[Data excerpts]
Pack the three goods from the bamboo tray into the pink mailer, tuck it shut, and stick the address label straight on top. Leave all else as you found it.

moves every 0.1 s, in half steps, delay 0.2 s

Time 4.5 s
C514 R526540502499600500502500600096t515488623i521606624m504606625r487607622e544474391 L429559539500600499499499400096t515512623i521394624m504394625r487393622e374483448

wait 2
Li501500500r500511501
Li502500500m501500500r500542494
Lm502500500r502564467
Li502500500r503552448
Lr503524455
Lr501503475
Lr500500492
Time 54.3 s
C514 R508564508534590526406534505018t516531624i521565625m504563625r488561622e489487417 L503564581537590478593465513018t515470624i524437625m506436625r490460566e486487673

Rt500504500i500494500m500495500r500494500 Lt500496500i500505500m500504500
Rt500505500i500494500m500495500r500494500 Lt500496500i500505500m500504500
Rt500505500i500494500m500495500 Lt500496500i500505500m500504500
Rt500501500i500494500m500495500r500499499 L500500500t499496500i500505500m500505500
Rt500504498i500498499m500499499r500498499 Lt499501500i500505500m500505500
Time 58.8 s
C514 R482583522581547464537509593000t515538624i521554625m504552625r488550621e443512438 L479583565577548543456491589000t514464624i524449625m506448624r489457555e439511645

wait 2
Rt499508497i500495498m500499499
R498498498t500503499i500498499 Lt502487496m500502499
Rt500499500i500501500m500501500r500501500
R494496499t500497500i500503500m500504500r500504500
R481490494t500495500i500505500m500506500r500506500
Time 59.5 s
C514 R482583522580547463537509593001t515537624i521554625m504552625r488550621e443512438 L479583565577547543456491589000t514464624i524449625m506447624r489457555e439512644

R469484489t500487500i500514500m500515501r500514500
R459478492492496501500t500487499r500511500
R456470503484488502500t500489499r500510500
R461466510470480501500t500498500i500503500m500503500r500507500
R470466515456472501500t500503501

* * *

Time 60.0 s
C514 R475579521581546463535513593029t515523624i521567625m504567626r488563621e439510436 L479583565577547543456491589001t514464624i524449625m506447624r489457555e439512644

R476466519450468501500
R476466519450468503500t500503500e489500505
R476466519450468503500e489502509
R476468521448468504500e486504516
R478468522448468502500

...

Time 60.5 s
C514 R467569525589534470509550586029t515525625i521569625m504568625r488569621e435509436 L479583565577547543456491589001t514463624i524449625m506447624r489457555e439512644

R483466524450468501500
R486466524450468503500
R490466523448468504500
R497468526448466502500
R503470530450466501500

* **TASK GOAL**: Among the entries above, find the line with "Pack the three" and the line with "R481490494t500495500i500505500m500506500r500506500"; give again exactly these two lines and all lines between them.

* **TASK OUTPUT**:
Pack the three goods from the bamboo tray into the pink mailer, tuck it shut, and stick the address label straight on top. Leave all else as you found it.

moves every 0.1 s, in half steps, delay 0.2 s

Time 4.5 s
C514 R526540502499600500502500600096t515488623i521606624m504606625r487607622e544474391 L429559539500600499499499400096t515512623i521394624m504394625r487393622e374483448

wait 2
Li501500500r500511501
Li502500500m501500500r500542494
Lm502500500r502564467
Li502500500r503552448
Lr503524455
Lr501503475
Lr500500492
Time 54.3 s
C514 R508564508534590526406534505018t516531624i521565625m504563625r488561622e489487417 L503564581537590478593465513018t515470624i524437625m506436625r490460566e486487673

Rt500504500i500494500m500495500r500494500 Lt500496500i500505500m500504500
Rt500505500i500494500m500495500r500494500 Lt500496500i500505500m500504500
Rt500505500i500494500m500495500 Lt500496500i500505500m500504500
Rt500501500i500494500m500495500r500499499 L500500500t499496500i500505500m500505500
Rt500504498i500498499m500499499r500498499 Lt499501500i500505500m500505500
Time 58.8 s
C514 R482583522581547464537509593000t515538624i521554625m504552625r488550621e443512438 L479583565577548543456491589000t514464624i524449625m506448624r489457555e439511645

wait 2
Rt499508497i500495498m500499499
R498498498t500503499i500498499 Lt502487496m500502499
Rt500499500i500501500m500501500r500501500
R494496499t500497500i500503500m500504500r500504500
R481490494t500495500i500505500m500506500r500506500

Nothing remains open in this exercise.